At the risk of backtracking, the banking crisis, which has now spread from the US to Europe, appears to have been (again) contained.
This is thanks to the sheer number of measures that financial regulators and central banks on both sides of the Atlantic have used to boost confidence. And these are not just empty promises. For example, four days after the Fed rolled out its term bank financing program — which lends banks money for a year in exchange for high-quality guarantees — financial institutions have already borrowed $11.9 billion from the program. Whether this figure exposes an intrinsic weakness in banks’ balance sheets is not really the point. The important thing is that consumers and investors are psychologically reassured.

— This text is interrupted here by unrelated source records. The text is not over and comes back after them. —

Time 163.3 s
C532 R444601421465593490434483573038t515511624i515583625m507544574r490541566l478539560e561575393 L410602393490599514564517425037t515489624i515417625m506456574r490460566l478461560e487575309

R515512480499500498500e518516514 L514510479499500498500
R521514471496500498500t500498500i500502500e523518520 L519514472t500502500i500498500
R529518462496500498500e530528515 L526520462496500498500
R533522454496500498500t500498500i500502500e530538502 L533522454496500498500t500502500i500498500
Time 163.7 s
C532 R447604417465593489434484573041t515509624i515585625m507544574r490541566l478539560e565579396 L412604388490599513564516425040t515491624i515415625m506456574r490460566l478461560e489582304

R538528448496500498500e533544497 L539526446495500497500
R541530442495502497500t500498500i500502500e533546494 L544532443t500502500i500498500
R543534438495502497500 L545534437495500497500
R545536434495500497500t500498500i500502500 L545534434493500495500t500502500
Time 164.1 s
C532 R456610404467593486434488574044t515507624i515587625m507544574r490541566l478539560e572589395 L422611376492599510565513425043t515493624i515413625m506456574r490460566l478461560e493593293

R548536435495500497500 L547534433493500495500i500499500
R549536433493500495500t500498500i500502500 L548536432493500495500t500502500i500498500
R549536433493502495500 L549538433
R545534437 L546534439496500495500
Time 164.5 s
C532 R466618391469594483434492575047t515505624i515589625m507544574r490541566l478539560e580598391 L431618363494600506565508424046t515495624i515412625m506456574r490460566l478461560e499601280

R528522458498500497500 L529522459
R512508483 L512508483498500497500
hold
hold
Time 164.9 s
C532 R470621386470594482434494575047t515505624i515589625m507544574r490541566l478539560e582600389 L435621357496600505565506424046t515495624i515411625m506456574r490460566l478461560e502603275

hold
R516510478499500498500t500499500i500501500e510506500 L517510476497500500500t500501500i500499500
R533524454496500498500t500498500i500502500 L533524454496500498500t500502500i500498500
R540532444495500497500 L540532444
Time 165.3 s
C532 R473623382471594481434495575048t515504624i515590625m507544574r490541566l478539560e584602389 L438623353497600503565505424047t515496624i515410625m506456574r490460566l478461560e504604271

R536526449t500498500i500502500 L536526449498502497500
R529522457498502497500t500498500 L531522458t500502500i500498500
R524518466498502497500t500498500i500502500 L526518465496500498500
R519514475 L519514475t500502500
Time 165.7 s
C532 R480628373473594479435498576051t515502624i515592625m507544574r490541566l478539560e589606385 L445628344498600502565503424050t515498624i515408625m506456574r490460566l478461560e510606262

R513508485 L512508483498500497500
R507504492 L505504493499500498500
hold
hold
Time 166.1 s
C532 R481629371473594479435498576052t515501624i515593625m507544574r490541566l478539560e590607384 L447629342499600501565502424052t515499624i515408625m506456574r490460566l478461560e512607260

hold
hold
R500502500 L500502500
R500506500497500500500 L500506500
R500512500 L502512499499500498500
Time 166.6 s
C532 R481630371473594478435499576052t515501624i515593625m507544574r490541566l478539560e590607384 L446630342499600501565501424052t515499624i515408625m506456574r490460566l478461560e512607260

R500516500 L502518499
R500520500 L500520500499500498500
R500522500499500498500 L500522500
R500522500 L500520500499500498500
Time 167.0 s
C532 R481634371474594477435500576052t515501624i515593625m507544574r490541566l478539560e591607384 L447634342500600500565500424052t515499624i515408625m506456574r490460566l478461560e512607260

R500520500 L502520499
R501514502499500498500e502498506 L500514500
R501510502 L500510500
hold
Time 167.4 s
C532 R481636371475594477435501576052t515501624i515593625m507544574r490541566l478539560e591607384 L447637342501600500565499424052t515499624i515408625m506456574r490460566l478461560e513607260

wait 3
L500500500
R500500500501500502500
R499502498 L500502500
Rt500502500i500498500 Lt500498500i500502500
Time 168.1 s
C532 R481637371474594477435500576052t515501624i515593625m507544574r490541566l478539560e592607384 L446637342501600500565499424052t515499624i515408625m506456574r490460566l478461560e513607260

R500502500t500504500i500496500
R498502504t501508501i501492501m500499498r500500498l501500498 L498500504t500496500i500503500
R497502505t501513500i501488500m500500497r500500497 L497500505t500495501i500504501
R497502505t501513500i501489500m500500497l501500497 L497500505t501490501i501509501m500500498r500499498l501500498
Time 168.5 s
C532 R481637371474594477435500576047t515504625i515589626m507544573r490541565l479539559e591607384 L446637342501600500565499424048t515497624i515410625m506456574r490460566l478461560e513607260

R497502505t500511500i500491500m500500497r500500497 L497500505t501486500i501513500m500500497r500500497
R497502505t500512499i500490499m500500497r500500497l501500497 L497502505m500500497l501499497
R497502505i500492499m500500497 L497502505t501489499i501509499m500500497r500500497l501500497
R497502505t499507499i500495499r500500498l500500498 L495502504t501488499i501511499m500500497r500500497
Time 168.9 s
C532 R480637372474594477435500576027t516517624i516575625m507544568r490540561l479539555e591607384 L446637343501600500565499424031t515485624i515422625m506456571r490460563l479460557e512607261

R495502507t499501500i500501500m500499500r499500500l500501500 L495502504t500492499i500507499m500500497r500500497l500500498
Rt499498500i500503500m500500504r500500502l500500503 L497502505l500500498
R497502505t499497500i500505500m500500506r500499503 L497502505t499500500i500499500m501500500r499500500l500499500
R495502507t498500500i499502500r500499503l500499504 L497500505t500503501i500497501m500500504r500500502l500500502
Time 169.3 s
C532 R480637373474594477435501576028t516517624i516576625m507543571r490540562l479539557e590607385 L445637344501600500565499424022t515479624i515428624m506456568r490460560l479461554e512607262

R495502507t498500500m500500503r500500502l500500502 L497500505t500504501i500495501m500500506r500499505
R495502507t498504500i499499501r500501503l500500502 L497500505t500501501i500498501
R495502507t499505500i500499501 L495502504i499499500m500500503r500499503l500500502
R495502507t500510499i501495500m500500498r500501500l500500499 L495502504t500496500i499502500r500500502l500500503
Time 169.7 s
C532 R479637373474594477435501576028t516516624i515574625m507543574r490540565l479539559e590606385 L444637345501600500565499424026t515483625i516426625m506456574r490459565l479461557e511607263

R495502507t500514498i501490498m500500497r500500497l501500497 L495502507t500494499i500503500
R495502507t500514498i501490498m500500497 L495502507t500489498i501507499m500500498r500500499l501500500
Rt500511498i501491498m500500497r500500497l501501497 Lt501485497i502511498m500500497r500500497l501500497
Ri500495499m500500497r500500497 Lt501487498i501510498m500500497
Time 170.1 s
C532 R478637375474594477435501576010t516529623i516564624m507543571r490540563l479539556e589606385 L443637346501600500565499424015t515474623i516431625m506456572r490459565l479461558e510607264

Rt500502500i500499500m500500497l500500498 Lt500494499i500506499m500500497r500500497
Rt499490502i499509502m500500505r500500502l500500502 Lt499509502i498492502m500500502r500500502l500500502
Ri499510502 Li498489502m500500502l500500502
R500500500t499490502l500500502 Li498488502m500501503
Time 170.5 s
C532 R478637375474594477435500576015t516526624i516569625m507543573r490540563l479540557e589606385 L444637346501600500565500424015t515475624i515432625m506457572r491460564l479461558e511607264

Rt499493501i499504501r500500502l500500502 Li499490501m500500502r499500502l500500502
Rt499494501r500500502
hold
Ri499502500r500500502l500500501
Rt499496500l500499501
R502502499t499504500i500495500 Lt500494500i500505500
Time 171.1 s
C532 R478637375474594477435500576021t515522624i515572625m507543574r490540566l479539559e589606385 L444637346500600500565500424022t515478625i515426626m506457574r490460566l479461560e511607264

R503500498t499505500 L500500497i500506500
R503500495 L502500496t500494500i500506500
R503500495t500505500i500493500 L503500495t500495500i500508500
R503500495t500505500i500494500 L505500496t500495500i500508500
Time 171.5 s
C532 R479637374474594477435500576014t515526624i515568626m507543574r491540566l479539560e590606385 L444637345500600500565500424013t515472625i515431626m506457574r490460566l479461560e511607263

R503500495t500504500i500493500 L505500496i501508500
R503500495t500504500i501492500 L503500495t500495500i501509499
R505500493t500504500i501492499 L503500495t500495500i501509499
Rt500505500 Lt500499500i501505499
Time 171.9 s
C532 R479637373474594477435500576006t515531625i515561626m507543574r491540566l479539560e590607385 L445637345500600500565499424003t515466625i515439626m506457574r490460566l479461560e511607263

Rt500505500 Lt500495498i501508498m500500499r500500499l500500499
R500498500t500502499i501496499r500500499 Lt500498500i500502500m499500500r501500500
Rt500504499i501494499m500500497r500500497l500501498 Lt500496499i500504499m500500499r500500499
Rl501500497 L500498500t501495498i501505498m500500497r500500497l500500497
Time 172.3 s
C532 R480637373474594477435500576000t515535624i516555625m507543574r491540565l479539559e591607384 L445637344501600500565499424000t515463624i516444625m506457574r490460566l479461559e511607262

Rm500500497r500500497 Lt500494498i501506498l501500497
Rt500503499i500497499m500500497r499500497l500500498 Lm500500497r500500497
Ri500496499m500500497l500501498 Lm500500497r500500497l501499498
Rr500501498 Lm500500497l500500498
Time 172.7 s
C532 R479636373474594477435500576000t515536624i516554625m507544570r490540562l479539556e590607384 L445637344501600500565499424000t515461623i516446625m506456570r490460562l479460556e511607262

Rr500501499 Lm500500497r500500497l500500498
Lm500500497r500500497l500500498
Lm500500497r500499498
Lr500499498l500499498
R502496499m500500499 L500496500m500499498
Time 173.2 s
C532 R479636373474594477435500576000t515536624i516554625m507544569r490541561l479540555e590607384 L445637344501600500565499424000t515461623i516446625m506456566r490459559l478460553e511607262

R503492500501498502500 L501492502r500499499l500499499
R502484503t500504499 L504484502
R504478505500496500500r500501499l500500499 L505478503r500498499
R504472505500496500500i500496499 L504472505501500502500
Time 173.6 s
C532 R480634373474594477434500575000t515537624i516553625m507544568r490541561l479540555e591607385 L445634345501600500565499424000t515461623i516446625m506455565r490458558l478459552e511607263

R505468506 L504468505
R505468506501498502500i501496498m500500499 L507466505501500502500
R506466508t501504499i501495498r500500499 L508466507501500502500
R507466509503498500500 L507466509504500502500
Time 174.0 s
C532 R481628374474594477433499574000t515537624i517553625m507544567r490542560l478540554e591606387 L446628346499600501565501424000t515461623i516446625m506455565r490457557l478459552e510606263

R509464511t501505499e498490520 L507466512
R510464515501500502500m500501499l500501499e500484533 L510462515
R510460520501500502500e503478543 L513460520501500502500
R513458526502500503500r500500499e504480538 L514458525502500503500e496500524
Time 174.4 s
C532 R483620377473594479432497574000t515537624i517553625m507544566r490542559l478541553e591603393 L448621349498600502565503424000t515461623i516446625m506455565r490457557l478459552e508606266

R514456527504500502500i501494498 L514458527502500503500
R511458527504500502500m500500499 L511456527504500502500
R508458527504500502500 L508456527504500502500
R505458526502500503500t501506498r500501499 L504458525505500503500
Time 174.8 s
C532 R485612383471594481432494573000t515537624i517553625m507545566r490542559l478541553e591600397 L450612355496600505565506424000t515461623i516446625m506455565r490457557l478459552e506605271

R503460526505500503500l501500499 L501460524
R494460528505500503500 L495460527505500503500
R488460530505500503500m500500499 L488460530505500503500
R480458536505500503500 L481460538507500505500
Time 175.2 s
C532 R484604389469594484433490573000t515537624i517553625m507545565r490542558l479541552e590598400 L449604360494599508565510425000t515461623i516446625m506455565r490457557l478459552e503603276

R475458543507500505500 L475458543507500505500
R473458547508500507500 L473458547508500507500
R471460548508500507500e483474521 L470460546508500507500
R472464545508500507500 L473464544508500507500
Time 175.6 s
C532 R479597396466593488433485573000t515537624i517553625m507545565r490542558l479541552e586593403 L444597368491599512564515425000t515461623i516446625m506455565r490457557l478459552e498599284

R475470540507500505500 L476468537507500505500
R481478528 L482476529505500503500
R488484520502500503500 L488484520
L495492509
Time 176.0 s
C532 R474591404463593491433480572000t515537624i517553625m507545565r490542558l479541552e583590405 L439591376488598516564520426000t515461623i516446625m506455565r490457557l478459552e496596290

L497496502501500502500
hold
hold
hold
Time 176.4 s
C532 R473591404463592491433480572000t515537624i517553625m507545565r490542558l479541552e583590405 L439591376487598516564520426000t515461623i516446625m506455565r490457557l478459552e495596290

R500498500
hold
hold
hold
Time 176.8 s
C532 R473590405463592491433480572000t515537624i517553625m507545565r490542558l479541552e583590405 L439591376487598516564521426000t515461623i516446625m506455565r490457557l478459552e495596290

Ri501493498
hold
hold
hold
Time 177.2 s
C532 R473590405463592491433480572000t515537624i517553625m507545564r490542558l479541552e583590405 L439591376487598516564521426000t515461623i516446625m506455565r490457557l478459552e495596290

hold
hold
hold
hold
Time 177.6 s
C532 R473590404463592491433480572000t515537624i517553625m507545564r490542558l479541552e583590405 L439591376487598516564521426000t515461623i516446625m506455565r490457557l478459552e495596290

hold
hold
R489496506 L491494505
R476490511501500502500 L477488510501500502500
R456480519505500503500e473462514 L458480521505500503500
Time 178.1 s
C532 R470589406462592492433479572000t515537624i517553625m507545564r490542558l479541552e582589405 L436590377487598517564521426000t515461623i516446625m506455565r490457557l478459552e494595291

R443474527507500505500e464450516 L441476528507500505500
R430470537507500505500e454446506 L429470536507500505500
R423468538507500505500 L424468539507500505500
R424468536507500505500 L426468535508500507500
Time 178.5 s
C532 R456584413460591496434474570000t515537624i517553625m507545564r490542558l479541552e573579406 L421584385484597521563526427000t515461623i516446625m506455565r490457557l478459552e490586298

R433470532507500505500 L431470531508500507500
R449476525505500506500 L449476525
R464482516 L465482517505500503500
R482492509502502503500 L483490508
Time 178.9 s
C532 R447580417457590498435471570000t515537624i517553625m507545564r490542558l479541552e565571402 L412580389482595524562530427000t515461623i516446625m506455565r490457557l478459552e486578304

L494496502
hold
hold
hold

Wall Street rejoiced at the rapid response to the banking crisis. The Dow Jones Industrial Average rose 1.17%, the S&P 500 rose 1.76%, and the Nasdaq surprised by jumping 2.48% – tech stocks had a good Thursday. Alphabet rose 4.38%, Amazon rose 3.99% and Microsoft rose 4.05%. Microsoft stepped up after the company announced it would add artificial intelligence features, called Copilot, to apps like Word, Powerpoint, and Excel. But other tech giants may have risen because investors have been betting that — now that there is evidence that something is breaking in the economy — the Fed may not be as aggressive in raising interest rates. That would benefit tech companies the most.
It would also benefit the overall economy, which according to Goldman Sachs has a 35% chance of entering recession in the next 12 months – up from 25% before the banking crisis hit. The Fed’s two mandates, namely to stabilize the economy and fight inflation, increasingly contradict each other. It will not be an easy task.